Quantitative analysis

All trials described above were included in the quantitative analysis of at least one outcome of interest. Table 2 summarizes key findings of the different meta-analyses.

Table 2 Topiramate compared to placebo for migraine prophylaxisMonthly migraine days

Our quantitative analysis for MMD included 2,361 participants from all eight studies (Fig. 3). Six studies provided direct information about MMD [6, 30, 31, 34, 35, 37]. For the remaining two [32, 33], we used the number of monthly migraine attacks as a surrogate parameter.

Fig. 3figure 3

Forest plot showing meta-analysis comparing topiramate with placebo for the reduction of monthly migraine days

Overall, the meta-analysis revealed a high certainty evidence that treatment with topiramate reduces migraine frequency over time with a mean difference of 0.99 days compared to placebo. Five studies were deemed at low risk of bias [6, 30, 31, 33, 35], and three studies at high risk of bias [30, 34, 37] (Fig. 4). Reasons for the low rating were mostly missing outcome data.

Fig. 4figure 4

Risk of bias ratings for the randomized controlled trials of topiramate vs. placebo included in this meta-analysis

Pairwise meta-regressions did not show different results for trials at high risk of bias compared with trials at a low risk of bias (Supplementary Material 2). Similarly, a subgroup analysis based on mean MMD at baseline and prior use of migraine preventive treatments revealed similar results as the primary analysis (Supplementary Material 2).

50% responder rate

Six trials including 1,959 participants reported the 50% responder rates as an outcome [6, 30, 31, 33, 34, 36]. We found high certainty of evidence that topiramate increased the 50% responder rates (Fig. 5). Across these trials, the relative effect of topiramate compared to placebo was 1.61 (95% CI 1.29–2.01). One trial [34] was rated as high risk of bias and the remaining five as low risk of bias.

Fig. 5figure 5

Forest plot showing meta-analysis comparing topiramate with placebo for 50% responder rates

Separate subgroup analyses based on baseline migraine frequency, prior use of preventive medication, and risk of bias showed results consistent with the primary analysis (Supplementary Material 3).
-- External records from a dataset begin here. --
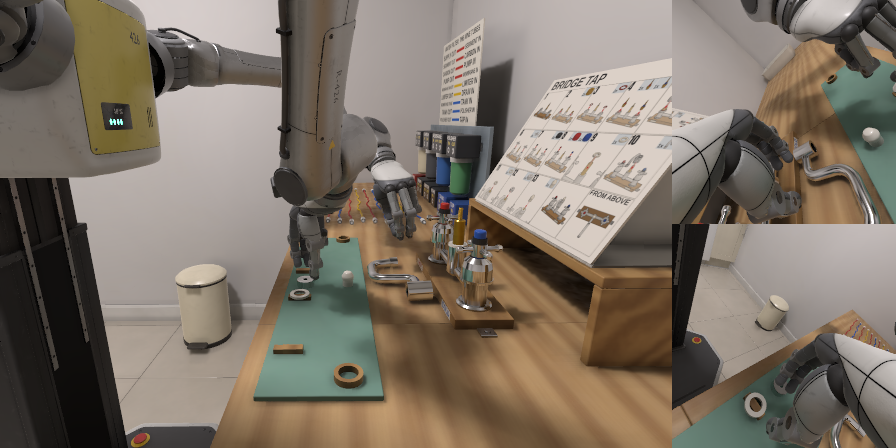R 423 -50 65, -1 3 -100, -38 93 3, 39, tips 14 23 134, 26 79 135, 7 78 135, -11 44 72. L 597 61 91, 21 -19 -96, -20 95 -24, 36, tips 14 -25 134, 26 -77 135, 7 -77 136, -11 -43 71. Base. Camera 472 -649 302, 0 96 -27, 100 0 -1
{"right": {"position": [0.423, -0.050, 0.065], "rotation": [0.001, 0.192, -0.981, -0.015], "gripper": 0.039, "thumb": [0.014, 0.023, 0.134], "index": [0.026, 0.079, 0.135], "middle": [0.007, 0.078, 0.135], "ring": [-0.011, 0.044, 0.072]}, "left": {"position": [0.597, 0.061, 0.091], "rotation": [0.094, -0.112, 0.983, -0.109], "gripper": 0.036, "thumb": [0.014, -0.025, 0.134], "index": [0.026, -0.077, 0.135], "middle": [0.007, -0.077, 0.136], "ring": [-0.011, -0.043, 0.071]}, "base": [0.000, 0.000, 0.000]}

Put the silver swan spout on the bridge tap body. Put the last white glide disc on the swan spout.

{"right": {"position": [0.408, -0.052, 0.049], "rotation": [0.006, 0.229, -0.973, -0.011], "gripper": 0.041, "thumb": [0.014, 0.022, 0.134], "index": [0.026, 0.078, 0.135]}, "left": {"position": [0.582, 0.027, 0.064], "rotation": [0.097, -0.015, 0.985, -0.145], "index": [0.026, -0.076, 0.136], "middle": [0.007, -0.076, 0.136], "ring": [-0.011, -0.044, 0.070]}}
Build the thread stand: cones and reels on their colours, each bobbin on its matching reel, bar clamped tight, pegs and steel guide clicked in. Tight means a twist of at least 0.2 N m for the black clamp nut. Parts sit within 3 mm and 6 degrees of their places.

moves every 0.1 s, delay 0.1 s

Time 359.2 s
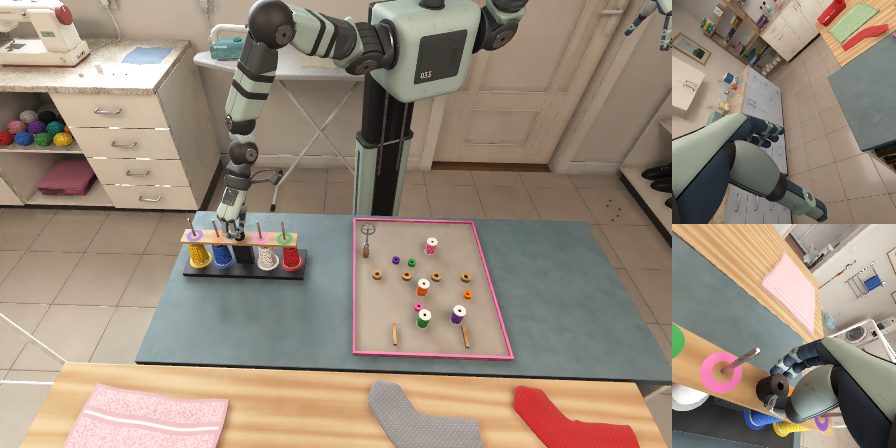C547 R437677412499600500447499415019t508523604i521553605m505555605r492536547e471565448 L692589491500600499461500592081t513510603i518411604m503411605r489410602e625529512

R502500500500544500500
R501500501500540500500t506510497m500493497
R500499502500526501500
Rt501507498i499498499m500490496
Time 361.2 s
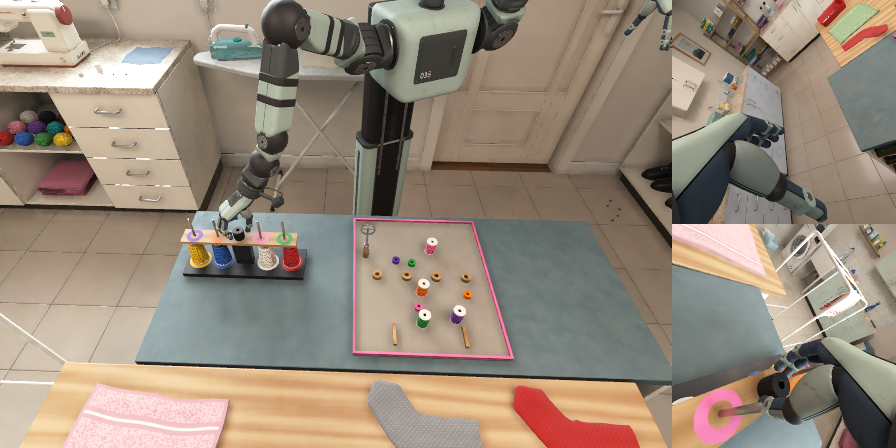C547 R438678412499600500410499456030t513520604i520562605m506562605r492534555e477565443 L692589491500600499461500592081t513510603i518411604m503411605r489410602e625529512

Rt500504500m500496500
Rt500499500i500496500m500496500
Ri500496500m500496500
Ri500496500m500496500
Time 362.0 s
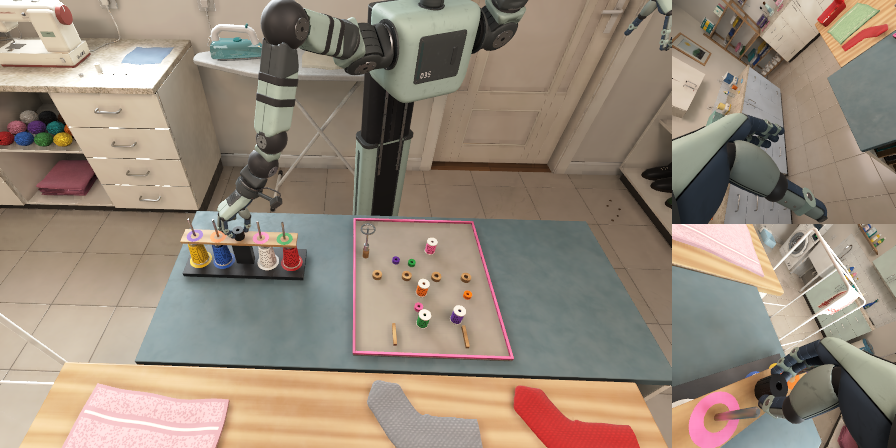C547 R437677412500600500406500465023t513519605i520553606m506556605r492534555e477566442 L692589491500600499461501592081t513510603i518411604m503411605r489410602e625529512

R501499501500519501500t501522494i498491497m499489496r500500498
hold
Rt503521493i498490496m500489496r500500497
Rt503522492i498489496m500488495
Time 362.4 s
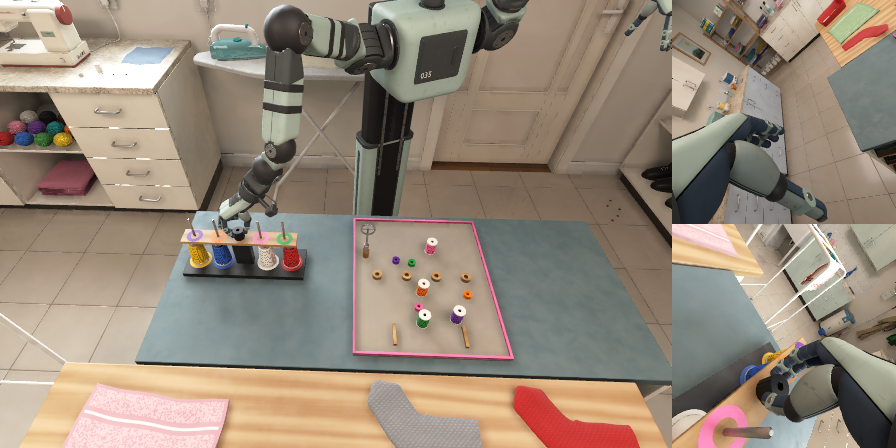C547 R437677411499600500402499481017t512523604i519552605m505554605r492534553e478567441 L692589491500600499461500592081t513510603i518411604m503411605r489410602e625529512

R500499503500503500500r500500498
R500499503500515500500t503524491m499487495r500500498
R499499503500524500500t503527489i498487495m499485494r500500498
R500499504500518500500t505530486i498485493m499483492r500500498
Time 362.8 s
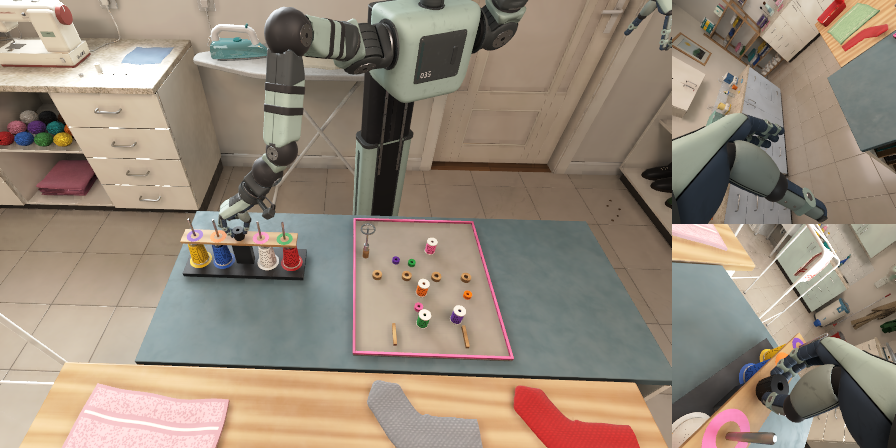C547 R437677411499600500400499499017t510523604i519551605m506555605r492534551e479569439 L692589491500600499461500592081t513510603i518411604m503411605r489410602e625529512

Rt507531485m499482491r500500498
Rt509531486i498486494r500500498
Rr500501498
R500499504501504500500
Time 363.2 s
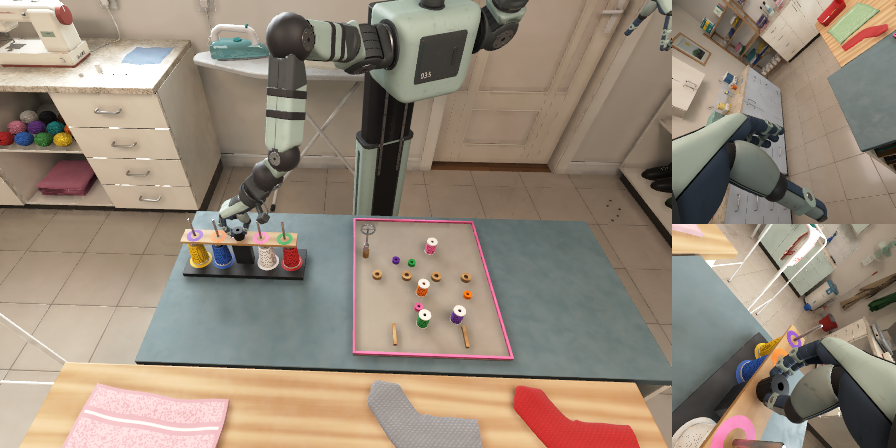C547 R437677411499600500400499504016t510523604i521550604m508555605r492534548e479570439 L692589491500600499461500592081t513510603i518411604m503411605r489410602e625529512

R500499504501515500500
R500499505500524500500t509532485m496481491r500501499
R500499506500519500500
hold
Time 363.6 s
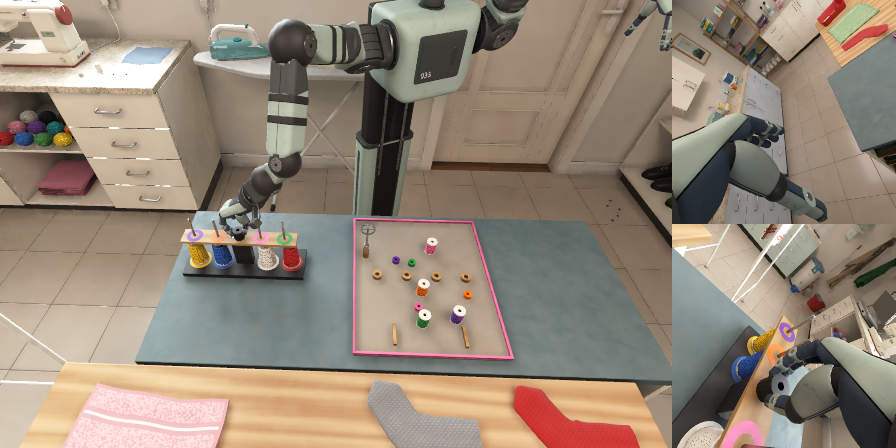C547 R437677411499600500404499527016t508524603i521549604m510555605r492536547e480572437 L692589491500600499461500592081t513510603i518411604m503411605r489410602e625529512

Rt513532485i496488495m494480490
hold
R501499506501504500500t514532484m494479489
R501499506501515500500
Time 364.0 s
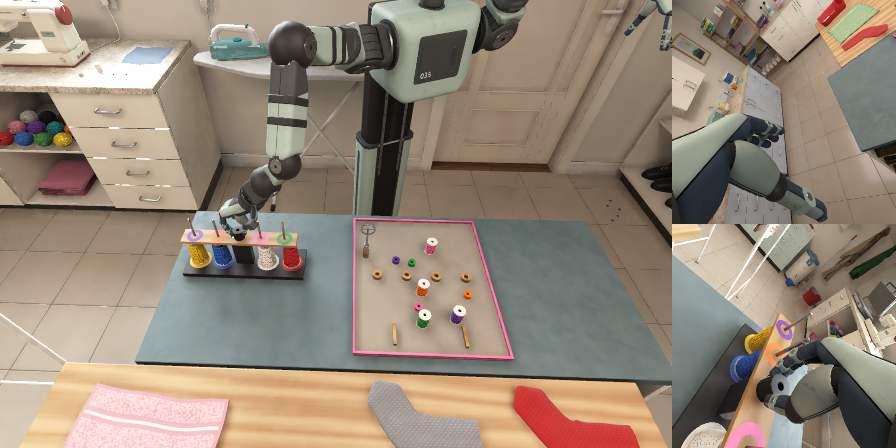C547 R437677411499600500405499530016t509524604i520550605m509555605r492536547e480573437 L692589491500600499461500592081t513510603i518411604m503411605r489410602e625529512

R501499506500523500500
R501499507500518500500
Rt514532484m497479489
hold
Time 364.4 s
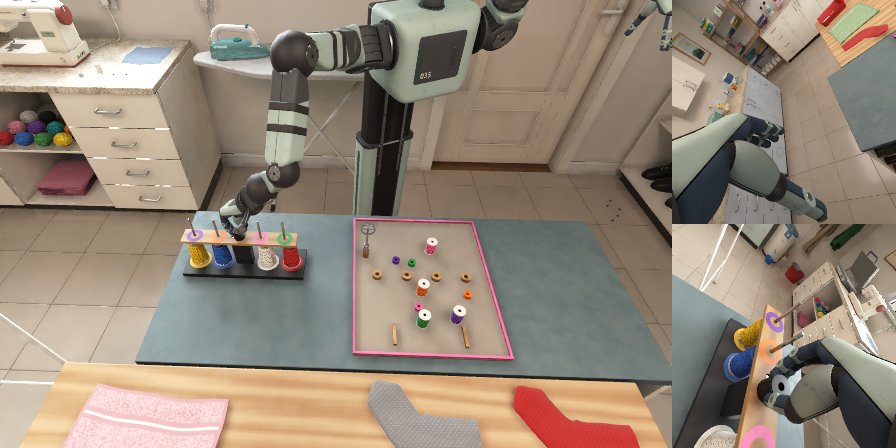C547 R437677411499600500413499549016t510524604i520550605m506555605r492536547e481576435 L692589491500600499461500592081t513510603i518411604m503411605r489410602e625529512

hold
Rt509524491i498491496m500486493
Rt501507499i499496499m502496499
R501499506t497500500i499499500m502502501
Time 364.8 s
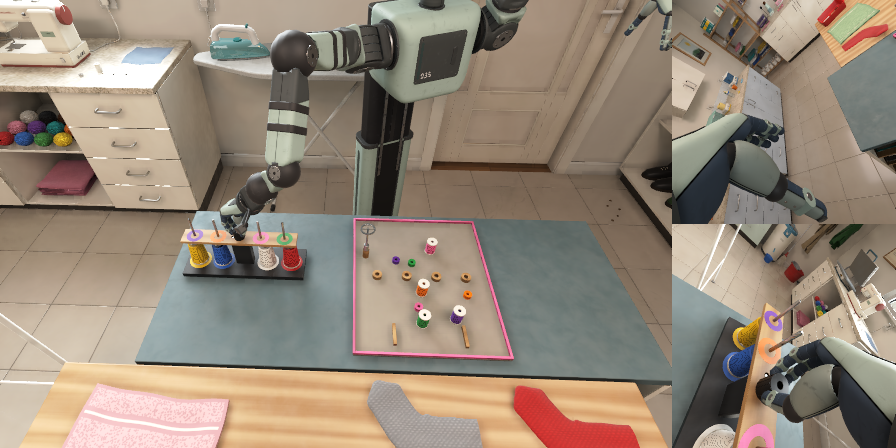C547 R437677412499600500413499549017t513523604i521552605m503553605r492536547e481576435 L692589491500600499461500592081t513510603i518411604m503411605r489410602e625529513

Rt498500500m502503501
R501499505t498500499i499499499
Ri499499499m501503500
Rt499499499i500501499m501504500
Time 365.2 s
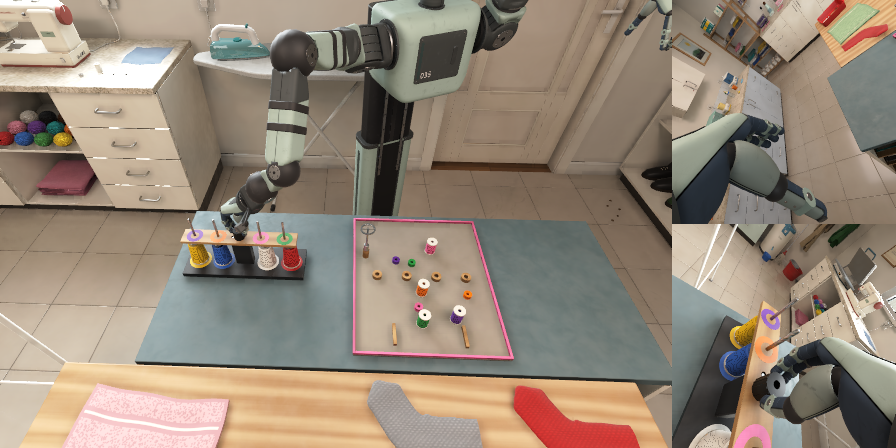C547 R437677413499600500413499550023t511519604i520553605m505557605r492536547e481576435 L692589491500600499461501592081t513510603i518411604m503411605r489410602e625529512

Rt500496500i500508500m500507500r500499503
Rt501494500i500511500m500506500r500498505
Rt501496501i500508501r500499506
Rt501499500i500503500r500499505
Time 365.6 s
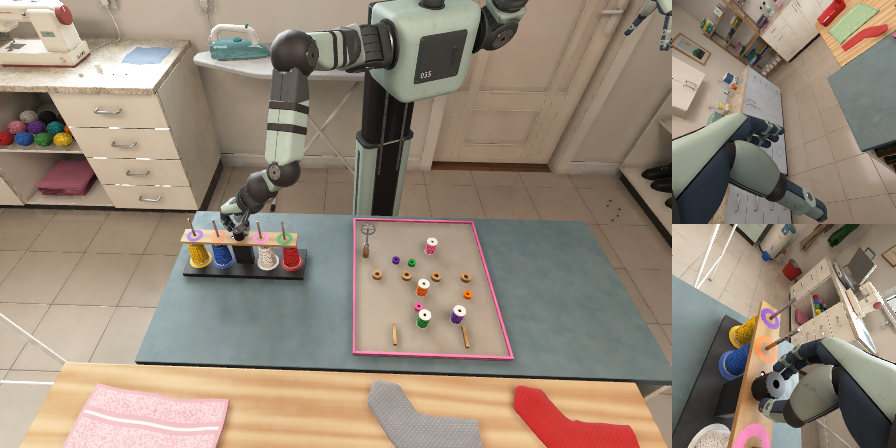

Adverse events leading to discontinuation

Overall, 322 out of 1,561 participants receiving topiramate within eight trials ended the study prematurely due to adverse events [6, 30,31,32,33,34,35, 37]. Topiramate led to higher discontinuation rates than placebo with a risk difference of 0.08 (95% CI 0.02–0.14) (Fig. 6). The certainty of evidence was deemed as high.

Fig. 6figure 6

Forest plot showing meta-analysis comparing topiramate with placebo for adverse events leading to discontinuation

Subgroup analyses based on risk of bias, migraine frequency, and previous preventive medication yielded similar results as the primary analysis (Supplementary Material 4).